I'll describe my test case in detail, perhaps there's something I don't understand happening.
* I set up a machine with two (fake) NUMA nodes (0 and 1), with 2G of hugepages on node 1, and none on node 0.
* I create a 2G guest using virt-install:
virt-install --name ppc --memory=2048 --disk ~/tmp/tmp.qcow2 --cdrom ~/tmp/ubuntu-16.04-server-ppc64el.iso --wait 0 --virt-type qemu --memorybacking hugepages=on --graphics vnc --arch ppc64le
* I "virsh destroy" and then "virsh edit" to add this block to the guest XML:
<numatune> <memory mode='strict' nodeset='0'/> </numatune>
* "virsh start", and the machine starts (I believe it should fail due to insufficient memory satasfying the policy). * "numastat -p $(pidof qemu-system-ppc64)" shows something like this:
Per-node process memory usage (in MBs) for PID 8048 (qemu-system-ppc) Node 0 Node 1 Total --------------- --------------- --------------- Huge 0.00 2048.00 2048.00 Heap 8.12 0.00 8.12 Stack 0.03 0.00 0.03 Private 35.80 6.10 41.90 ---------------- --------------- --------------- --------------- Total 43.95 2054.10 2098.05
So it looks like it's allocated hugepages from node 1, isn't this violating the policy I set via numatune?
Oh, now I get it. We are doing our best to apply that policy to qemu even when we don't have this option. However, using this works even better (which is probably* what we want). And that's the reasoning behind this.
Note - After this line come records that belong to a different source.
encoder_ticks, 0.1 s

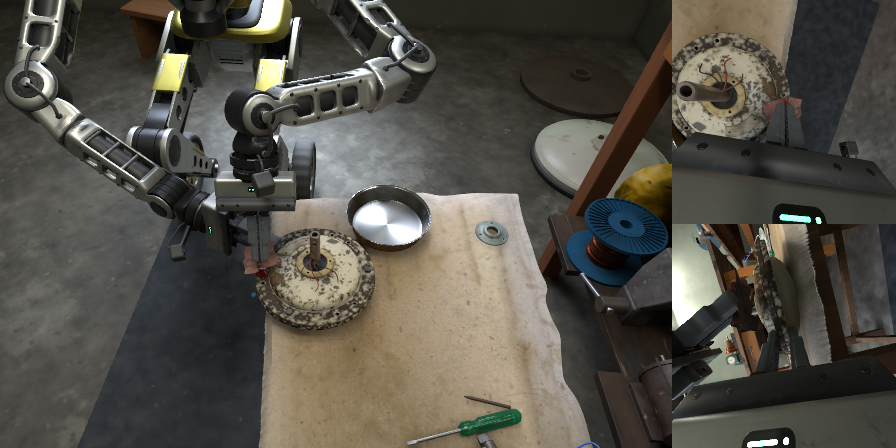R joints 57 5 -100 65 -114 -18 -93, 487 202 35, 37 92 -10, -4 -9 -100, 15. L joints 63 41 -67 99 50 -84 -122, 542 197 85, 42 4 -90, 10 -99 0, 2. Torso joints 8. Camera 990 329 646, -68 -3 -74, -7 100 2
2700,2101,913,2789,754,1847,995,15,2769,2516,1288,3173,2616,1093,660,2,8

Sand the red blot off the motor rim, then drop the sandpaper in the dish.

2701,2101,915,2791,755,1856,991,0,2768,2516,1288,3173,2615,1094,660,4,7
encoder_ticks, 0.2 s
* I'm saying probably because when I was adding numactl binding to be used together with cgroups, I was told that we couldn't change the binding afterwards and it's bad. I feel like we could do something with that and it would help us in the future, but there needs to be a discussion, I guess. Because I might be one of the few =)
So to recapitulate that, there are three options how to affect the allocation of qemu's memory:
1) numactl (libnuma): it works as expected, but cannot be changed later
2) cgroups: so strict it has to be applied after qemu started, due to that it doesn't work right, especially for stuff that gets all pre-allocated (like hugepages). it can be changed later, but it won't always mean the memory will migrate, so upon change there is no guarantee. If it's unavailable, we fallback to (1) anyway
3) memory-backing-file's host-nodes=: this works as expected, but cannot be used with older QEMUs, cannot be changed later and in some cases (not your particular one) it might screw up migration if it wasn't used before.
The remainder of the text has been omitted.